Diarization Support for V2 Model

Hello,

Has anyone successfully implemented the diarization feature with Text-to-Speech V2?
From what I can tell, none of the available models or languages seem to support it—even the medical_conversation model that is supposed to support doesn’t work. Does that mean I have to downgrade to V1 to be able to use diarization?

Thank you

Hi bjulliana,

Speaker diarization is a feature of Cloud Speech-to-Text, and if you are referring to Cloud Speech-to-Text V2, based on the latest documentation, speaker diarization is currently in preview with limited regions available for en-US under medical_conversation. This means it may not yet offer the expected quality and might have limited support.

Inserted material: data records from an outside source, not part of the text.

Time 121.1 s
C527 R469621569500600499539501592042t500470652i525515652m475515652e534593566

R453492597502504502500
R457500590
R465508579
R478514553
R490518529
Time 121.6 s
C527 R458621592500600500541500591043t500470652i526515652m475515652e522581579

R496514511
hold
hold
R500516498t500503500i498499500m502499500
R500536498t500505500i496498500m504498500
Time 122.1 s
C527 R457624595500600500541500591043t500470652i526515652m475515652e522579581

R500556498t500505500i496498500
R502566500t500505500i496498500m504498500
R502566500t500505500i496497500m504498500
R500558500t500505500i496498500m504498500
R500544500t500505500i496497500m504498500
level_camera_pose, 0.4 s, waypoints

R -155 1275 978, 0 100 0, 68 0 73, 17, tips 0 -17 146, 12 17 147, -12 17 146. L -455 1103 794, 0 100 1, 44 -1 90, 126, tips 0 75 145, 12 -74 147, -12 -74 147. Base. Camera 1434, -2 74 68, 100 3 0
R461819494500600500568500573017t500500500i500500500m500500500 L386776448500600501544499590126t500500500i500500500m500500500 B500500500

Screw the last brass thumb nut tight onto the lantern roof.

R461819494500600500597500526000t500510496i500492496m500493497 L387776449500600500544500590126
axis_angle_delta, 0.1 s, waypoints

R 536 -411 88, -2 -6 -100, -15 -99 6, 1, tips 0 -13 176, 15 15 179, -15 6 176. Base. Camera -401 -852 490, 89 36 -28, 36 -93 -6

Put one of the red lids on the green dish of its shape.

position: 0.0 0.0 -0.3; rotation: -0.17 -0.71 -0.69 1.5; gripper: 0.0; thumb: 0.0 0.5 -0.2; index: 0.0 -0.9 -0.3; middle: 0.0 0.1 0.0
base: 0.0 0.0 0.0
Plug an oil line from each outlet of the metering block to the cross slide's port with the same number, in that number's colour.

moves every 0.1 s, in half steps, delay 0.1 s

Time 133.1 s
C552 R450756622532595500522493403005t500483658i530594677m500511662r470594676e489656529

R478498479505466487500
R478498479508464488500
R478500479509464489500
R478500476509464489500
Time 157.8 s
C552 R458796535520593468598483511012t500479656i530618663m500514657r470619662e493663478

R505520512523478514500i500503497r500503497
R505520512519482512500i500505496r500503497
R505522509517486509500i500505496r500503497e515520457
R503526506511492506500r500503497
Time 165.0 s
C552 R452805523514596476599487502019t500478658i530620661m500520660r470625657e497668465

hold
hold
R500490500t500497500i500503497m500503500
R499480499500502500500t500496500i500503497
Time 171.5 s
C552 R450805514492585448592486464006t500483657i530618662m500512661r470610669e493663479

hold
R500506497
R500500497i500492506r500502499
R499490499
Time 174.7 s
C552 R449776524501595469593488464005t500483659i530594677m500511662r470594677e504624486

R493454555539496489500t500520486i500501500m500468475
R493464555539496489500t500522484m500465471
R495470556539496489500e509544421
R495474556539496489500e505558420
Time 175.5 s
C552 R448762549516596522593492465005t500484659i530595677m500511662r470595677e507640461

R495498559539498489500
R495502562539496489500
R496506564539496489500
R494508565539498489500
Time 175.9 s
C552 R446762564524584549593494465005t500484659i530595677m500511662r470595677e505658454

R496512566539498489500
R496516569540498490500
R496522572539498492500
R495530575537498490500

Alternatively, you can explore the Chirp 3 model, which is only available in Speech-to-Text API V2 and offers new key features such as diarization. However, please note the language availability for diarization and regional availability of the Chirp 3 model. Currently, this model is in private preview, meaning you need to be added to the allowlist to use it. To proceed, I suggest contacting Google Cloud Support, as they have better visibility into the underlying system and can assist you with specific issues.

For complete details on Chirp 3’s features, support, and limitations, please refer to the documentation.

For future updates regarding broader diarization support on Cloud Speech-to-Text V2, please keep an eye on the release notes for any new features or changes.